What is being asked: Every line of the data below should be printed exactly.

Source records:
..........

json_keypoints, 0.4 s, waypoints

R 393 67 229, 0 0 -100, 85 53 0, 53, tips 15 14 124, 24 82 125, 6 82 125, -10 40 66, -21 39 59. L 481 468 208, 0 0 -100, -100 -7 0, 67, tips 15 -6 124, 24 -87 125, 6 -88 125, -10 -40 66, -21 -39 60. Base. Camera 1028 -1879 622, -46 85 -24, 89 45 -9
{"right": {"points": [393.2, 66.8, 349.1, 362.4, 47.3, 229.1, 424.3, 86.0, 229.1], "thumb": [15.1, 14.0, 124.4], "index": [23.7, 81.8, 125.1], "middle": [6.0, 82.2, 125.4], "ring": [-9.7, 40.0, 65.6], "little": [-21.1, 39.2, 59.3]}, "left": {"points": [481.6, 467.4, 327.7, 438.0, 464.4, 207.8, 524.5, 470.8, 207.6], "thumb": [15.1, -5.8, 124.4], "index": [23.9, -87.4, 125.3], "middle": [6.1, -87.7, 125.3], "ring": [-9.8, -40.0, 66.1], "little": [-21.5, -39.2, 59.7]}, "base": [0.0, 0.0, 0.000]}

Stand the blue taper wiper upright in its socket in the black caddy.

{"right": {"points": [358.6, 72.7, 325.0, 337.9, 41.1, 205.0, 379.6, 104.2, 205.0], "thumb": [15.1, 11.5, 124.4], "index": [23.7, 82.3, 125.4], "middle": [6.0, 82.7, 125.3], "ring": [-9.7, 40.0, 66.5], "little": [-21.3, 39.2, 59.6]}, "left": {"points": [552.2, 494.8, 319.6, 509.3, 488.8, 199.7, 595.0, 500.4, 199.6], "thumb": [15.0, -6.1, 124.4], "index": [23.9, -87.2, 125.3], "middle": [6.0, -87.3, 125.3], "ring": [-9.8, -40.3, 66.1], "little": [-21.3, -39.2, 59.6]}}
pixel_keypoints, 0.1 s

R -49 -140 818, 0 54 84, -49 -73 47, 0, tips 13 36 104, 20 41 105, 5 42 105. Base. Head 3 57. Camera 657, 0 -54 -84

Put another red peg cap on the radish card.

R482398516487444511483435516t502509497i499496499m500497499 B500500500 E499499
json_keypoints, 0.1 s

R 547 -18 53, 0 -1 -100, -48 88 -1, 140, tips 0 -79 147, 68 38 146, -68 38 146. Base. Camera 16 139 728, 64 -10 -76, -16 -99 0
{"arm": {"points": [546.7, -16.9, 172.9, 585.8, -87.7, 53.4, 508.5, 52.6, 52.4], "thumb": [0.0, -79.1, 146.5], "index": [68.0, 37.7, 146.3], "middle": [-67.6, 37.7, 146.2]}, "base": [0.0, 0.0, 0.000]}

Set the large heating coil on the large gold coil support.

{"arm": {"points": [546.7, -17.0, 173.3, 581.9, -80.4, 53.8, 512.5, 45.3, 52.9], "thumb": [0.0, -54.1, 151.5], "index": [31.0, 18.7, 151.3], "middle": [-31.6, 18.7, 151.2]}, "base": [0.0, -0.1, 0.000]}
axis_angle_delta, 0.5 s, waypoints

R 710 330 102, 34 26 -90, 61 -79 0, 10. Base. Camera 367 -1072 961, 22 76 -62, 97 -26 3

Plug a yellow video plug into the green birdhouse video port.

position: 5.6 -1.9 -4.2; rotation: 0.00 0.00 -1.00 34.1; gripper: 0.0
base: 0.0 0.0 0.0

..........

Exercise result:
json_keypoints, 0.4 s, waypoints

R 393 67 229, 0 0 -100, 85 53 0, 53, tips 15 14 124, 24 82 125, 6 82 125, -10 40 66, -21 39 59. L 481 468 208, 0 0 -100, -100 -7 0, 67, tips 15 -6 124, 24 -87 125, 6 -88 125, -10 -40 66, -21 -39 60. Base. Camera 1028 -1879 622, -46 85 -24, 89 45 -9
{"right": {"points": [393.2, 66.8, 349.1, 362.4, 47.3, 229.1, 424.3, 86.0, 229.1], "thumb": [15.1, 14.0, 124.4], "index": [23.7, 81.8, 125.1], "middle": [6.0, 82.2, 125.4], "ring": [-9.7, 40.0, 65.6], "little": [-21.1, 39.2, 59.3]}, "left": {"points": [481.6, 467.4, 327.7, 438.0, 464.4, 207.8, 524.5, 470.8, 207.6], "thumb": [15.1, -5.8, 124.4], "index": [23.9, -87.4, 125.3], "middle": [6.1, -87.7, 125.3], "ring": [-9.8, -40.0, 66.1], "little": [-21.5, -39.2, 59.7]}, "base": [0.0, 0.0, 0.000]}

Stand the blue taper wiper upright in its socket in the black caddy.

{"right": {"points": [358.6, 72.7, 325.0, 337.9, 41.1, 205.0, 379.6, 104.2, 205.0], "thumb": [15.1, 11.5, 124.4], "index": [23.7, 82.3, 125.4], "middle": [6.0, 82.7, 125.3], "ring": [-9.7, 40.0, 66.5], "little": [-21.3, 39.2, 59.6]}, "left": {"points": [552.2, 494.8, 319.6, 509.3, 488.8, 199.7, 595.0, 500.4, 199.6], "thumb": [15.0, -6.1, 124.4], "index": [23.9, -87.2, 125.3], "middle": [6.0, -87.3, 125.3], "ring": [-9.8, -40.3, 66.1], "little": [-21.3, -39.2, 59.6]}}
pixel_keypoints, 0.1 s

R -49 -140 818, 0 54 84, -49 -73 47, 0, tips 13 36 104, 20 41 105, 5 42 105. Base. Head 3 57. Camera 657, 0 -54 -84

Put another red peg cap on the radish card.

R482398516487444511483435516t502509497i499496499m500497499 B500500500 E499499
json_keypoints, 0.1 s

R 547 -18 53, 0 -1 -100, -48 88 -1, 140, tips 0 -79 147, 68 38 146, -68 38 146. Base. Camera 16 139 728, 64 -10 -76, -16 -99 0
{"arm": {"points": [546.7, -16.9, 172.9, 585.8, -87.7, 53.4, 508.5, 52.6, 52.4], "thumb": [0.0, -79.1, 146.5], "index": [68.0, 37.7, 146.3], "middle": [-67.6, 37.7, 146.2]}, "base": [0.0, 0.0, 0.000]}

Set the large heating coil on the large gold coil support.

{"arm": {"points": [546.7, -17.0, 173.3, 581.9, -80.4, 53.8, 512.5, 45.3, 52.9], "thumb": [0.0, -54.1, 151.5], "index": [31.0, 18.7, 151.3], "middle": [-31.6, 18.7, 151.2]}, "base": [0.0, -0.1, 0.000]}
axis_angle_delta, 0.5 s, waypoints

R 710 330 102, 34 26 -90, 61 -79 0, 10. Base. Camera 367 -1072 961, 22 76 -62, 97 -26 3

Plug a yellow video plug into the green birdhouse video port.

position: 5.6 -1.9 -4.2; rotation: 0.00 0.00 -1.00 34.1; gripper: 0.0
base: 0.0 0.0 0.0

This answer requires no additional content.